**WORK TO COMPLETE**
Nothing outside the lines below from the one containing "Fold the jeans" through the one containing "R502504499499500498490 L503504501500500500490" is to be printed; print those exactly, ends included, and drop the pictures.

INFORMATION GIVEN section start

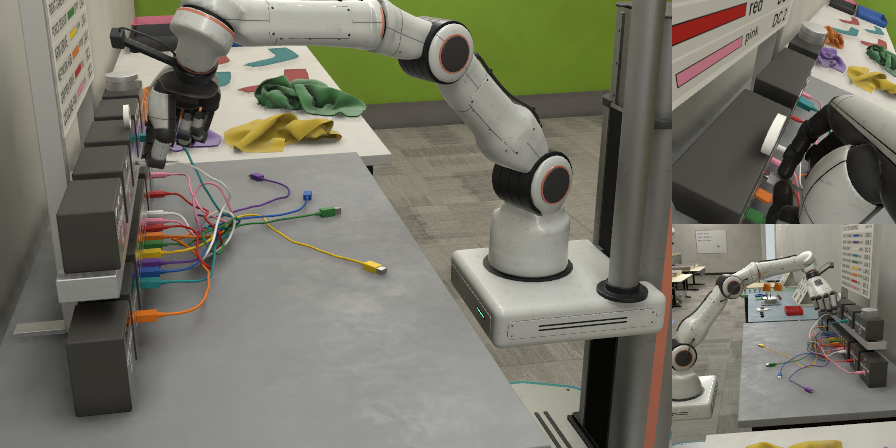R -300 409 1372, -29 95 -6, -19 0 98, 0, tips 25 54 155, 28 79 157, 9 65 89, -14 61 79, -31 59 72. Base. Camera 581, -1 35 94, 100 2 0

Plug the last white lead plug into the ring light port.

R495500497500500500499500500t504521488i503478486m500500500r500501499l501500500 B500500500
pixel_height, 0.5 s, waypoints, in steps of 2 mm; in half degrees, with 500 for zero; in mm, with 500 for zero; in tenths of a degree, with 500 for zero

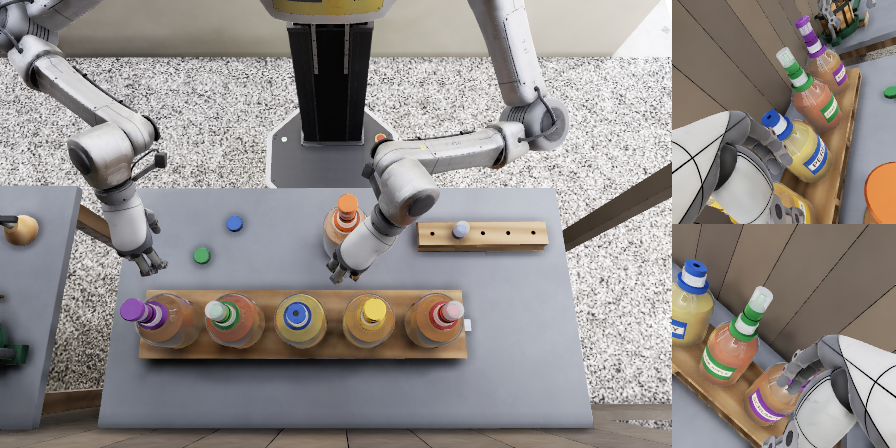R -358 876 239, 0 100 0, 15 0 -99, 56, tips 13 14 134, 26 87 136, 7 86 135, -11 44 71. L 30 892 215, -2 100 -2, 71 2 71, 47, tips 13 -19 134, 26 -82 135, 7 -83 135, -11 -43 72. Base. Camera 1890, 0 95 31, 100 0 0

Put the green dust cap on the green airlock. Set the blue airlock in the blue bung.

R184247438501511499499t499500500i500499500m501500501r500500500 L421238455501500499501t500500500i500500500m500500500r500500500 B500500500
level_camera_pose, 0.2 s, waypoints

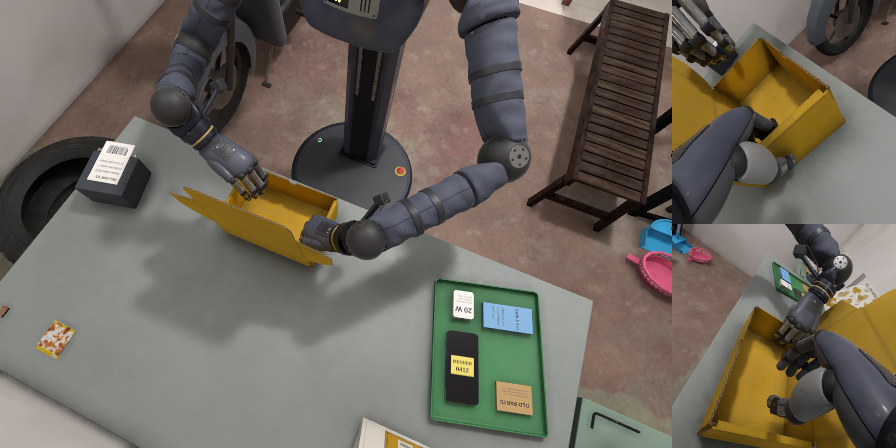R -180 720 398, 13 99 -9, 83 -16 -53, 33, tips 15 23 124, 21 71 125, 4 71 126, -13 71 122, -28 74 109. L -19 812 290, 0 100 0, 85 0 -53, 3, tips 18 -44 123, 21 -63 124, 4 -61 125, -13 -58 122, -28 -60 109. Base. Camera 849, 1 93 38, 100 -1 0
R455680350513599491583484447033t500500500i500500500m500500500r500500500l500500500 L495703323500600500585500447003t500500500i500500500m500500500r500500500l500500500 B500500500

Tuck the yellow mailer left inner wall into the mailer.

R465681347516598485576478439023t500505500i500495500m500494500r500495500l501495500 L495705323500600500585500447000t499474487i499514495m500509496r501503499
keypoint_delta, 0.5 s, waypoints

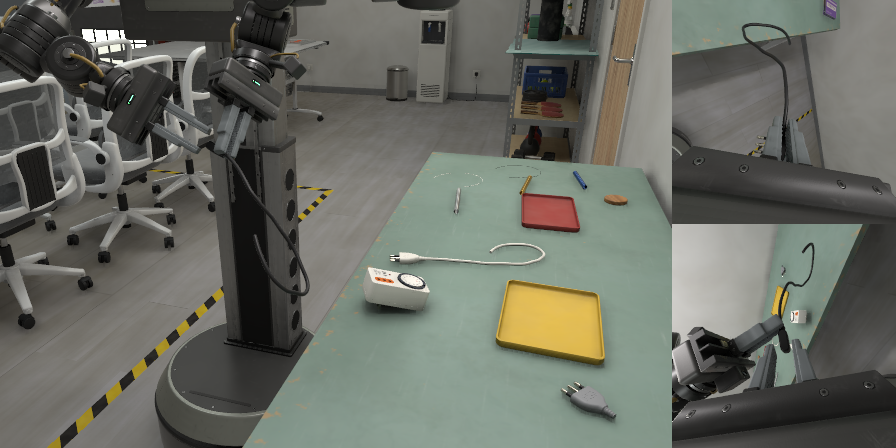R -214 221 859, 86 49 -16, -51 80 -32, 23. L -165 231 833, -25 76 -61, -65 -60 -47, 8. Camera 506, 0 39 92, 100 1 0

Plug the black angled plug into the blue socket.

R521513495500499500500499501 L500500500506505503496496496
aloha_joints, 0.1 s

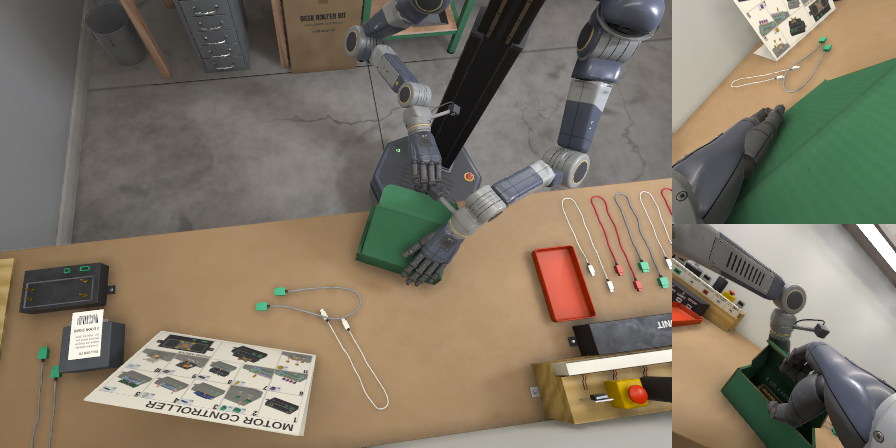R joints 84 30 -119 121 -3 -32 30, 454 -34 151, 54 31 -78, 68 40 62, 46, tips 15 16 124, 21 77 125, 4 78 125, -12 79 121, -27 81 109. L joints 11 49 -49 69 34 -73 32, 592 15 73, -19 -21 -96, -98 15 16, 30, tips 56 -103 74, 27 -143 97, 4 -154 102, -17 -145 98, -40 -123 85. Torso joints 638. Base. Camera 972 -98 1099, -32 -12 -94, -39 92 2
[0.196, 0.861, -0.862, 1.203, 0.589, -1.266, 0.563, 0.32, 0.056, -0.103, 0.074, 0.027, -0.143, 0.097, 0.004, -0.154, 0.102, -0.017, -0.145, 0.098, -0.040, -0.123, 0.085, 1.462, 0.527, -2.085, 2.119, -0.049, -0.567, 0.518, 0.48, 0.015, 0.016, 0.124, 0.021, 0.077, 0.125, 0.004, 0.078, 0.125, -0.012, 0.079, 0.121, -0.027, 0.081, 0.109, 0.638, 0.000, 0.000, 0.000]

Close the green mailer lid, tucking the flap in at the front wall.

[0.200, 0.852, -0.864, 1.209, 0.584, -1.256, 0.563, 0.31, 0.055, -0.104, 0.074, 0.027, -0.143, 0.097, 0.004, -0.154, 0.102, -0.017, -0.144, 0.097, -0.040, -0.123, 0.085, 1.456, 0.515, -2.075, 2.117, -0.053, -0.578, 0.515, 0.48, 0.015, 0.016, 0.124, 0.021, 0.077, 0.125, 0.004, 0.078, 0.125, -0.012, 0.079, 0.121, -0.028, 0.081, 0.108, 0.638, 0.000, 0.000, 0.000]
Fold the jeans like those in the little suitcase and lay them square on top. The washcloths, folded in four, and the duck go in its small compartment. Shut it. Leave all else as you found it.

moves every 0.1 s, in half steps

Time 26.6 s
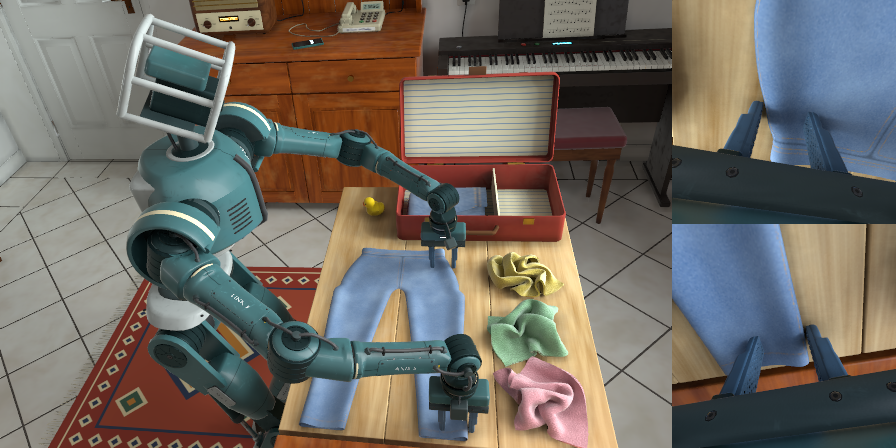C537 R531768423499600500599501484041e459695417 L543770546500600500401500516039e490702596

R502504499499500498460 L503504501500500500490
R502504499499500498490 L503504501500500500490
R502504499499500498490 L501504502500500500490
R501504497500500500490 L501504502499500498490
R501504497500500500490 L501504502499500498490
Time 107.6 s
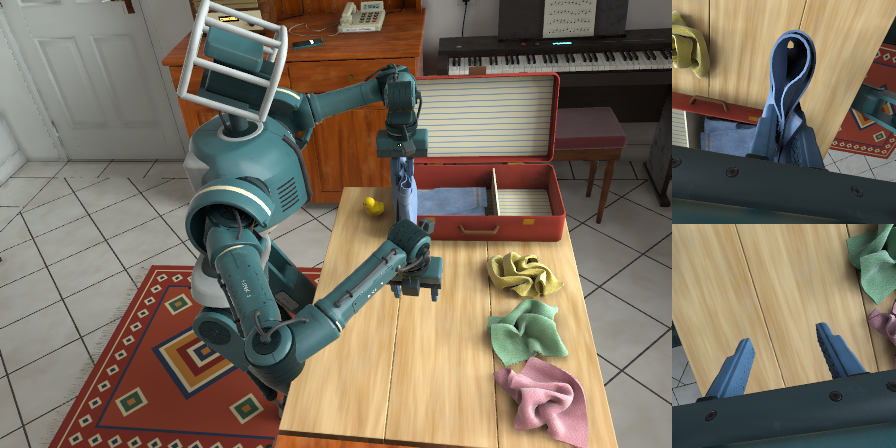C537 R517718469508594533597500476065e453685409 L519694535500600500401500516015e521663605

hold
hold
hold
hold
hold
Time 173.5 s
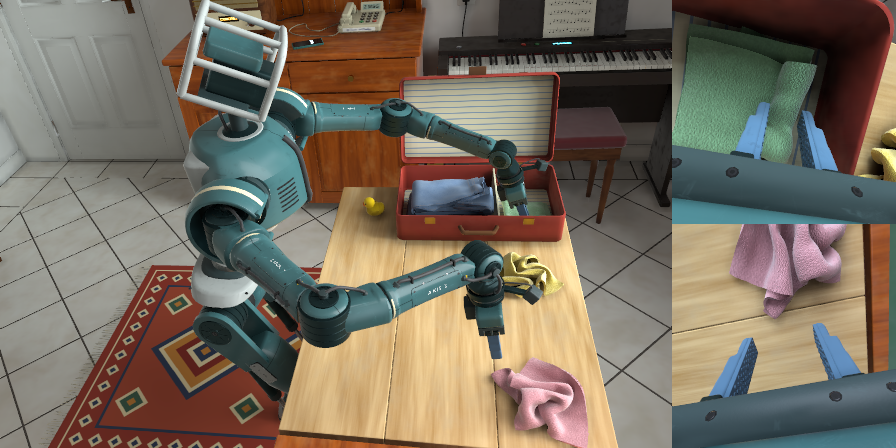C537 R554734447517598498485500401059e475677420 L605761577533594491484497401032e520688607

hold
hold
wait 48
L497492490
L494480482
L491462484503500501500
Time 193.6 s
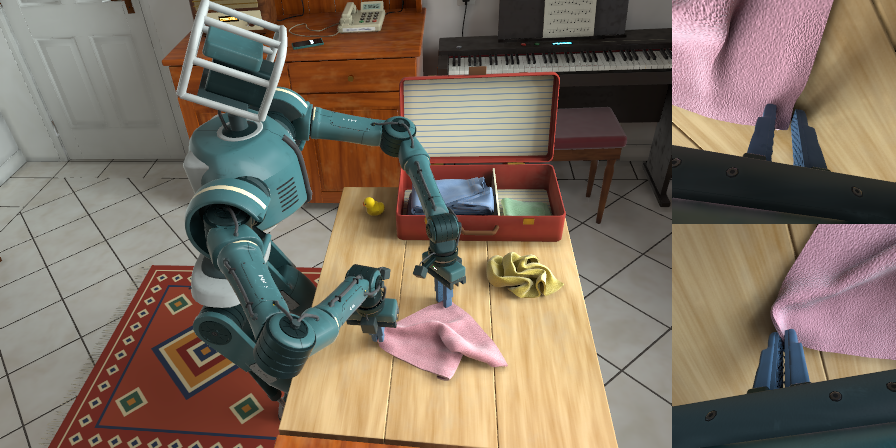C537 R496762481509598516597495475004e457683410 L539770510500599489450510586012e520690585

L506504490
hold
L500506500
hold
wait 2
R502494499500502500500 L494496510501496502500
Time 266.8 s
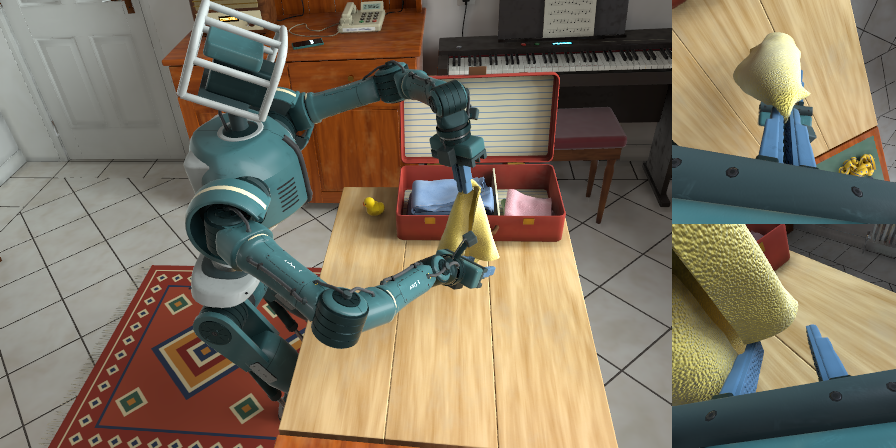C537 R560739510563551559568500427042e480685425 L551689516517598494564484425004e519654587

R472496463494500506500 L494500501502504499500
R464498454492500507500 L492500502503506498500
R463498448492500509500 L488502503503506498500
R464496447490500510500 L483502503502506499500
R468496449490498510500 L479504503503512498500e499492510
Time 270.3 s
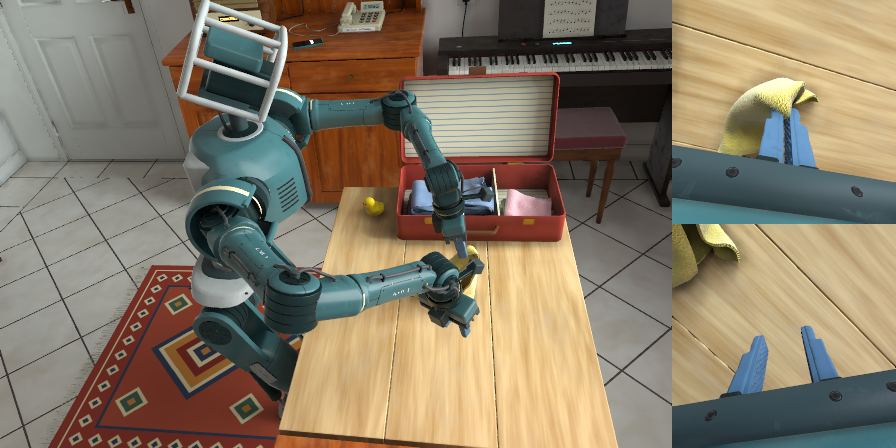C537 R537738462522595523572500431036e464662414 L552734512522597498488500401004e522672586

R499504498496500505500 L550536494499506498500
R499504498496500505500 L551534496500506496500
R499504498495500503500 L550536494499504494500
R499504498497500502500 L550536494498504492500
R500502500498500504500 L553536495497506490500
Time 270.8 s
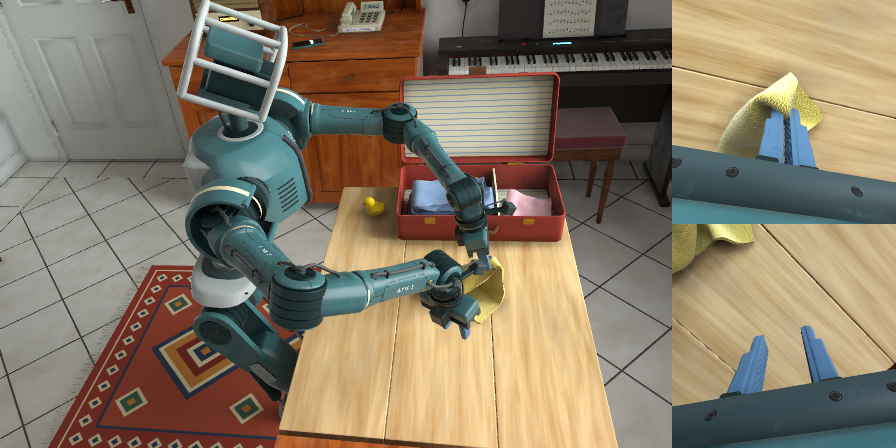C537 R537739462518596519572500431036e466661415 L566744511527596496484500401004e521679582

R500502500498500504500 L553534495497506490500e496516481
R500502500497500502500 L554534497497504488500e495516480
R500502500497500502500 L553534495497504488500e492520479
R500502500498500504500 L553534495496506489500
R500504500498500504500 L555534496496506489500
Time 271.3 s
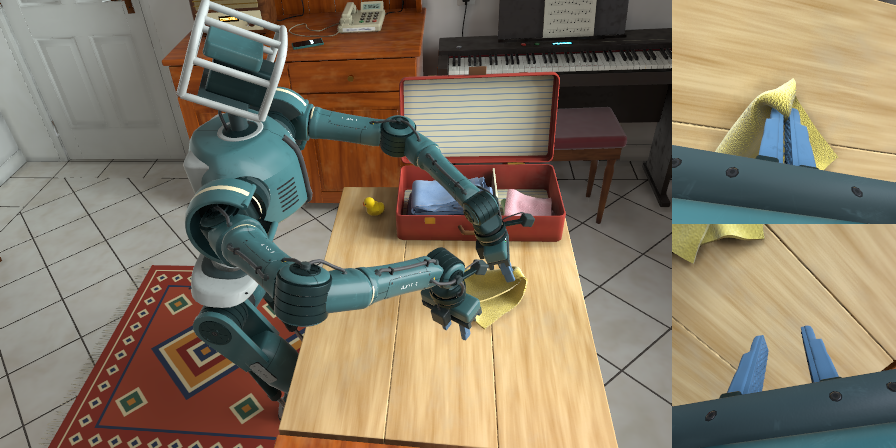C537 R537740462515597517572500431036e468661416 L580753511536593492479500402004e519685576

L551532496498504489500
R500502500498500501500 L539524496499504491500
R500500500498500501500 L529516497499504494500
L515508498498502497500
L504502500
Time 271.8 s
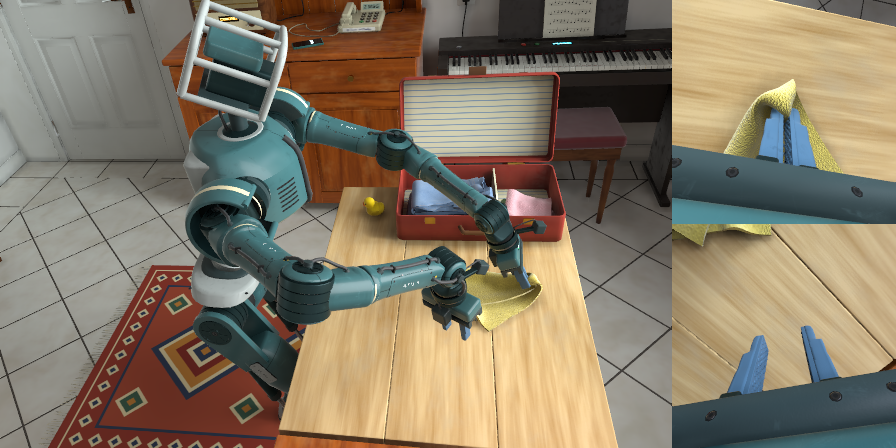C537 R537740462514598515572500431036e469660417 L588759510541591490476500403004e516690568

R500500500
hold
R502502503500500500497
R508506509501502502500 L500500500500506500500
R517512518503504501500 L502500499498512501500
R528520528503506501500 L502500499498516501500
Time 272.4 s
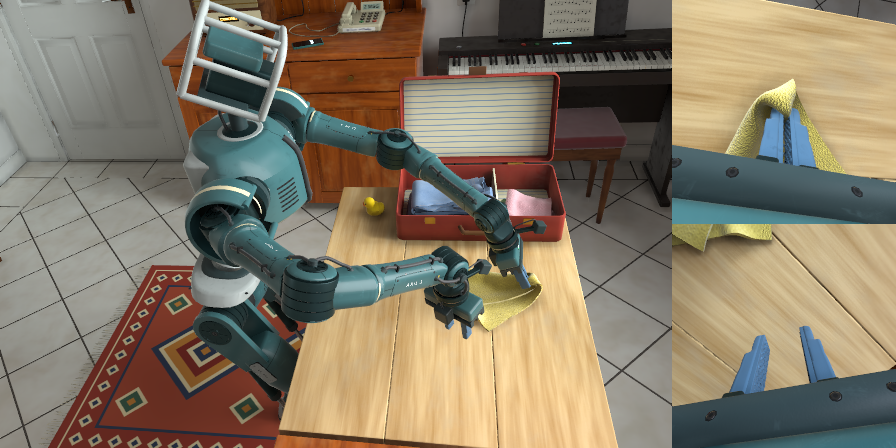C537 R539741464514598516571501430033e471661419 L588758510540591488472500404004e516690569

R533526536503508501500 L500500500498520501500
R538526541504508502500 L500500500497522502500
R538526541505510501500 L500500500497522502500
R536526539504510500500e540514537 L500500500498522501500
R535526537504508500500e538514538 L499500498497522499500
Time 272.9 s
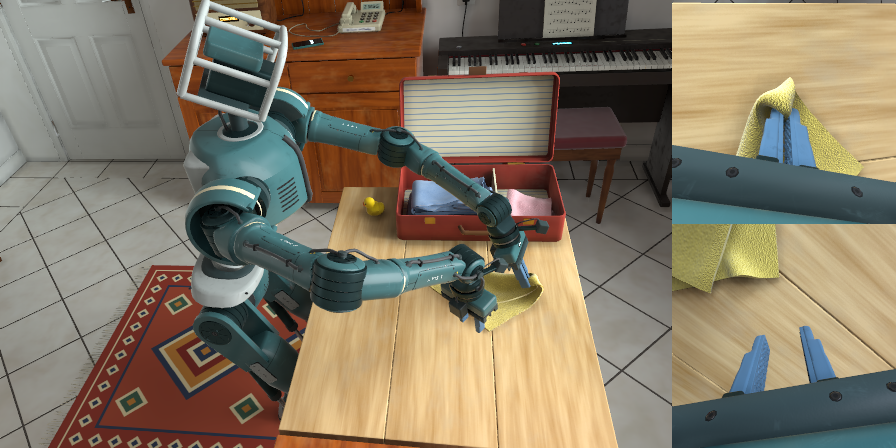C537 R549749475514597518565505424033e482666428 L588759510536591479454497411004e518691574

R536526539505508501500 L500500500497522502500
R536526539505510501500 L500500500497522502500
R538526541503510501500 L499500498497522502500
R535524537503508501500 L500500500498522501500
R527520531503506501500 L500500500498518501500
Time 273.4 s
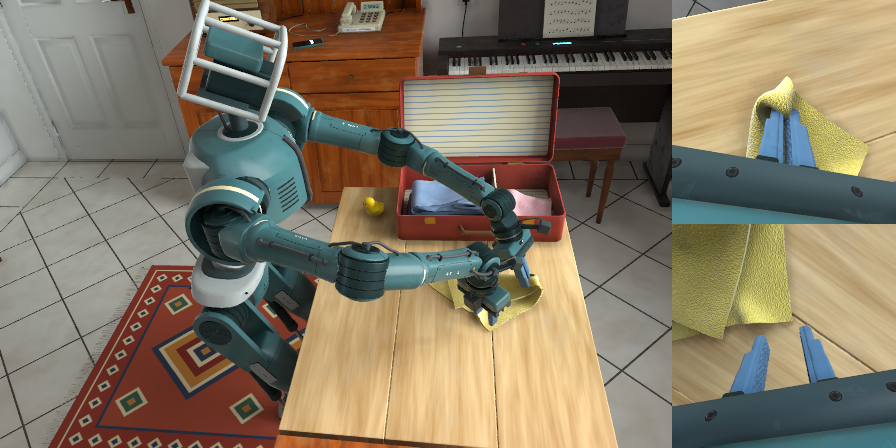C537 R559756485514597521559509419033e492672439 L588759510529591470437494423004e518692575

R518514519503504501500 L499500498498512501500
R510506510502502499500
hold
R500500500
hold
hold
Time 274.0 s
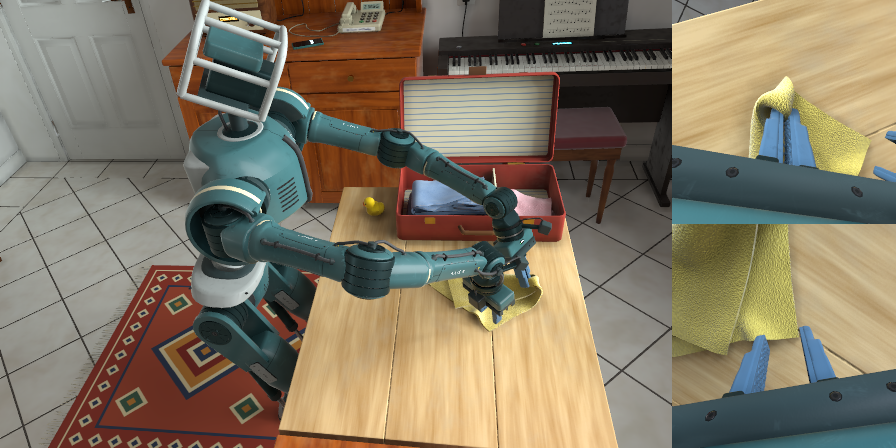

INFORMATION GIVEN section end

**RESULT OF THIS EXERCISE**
Fold the jeans like those in the little suitcase and lay them square on top. The washcloths, folded in four, and the duck go in its small compartment. Shut it. Leave all else as you found it.

moves every 0.1 s, in half steps

Time 26.6 s
C537 R531768423499600500599501484041e459695417 L543770546500600500401500516039e490702596

R502504499499500498460 L503504501500500500490
R502504499499500498490 L503504501500500500490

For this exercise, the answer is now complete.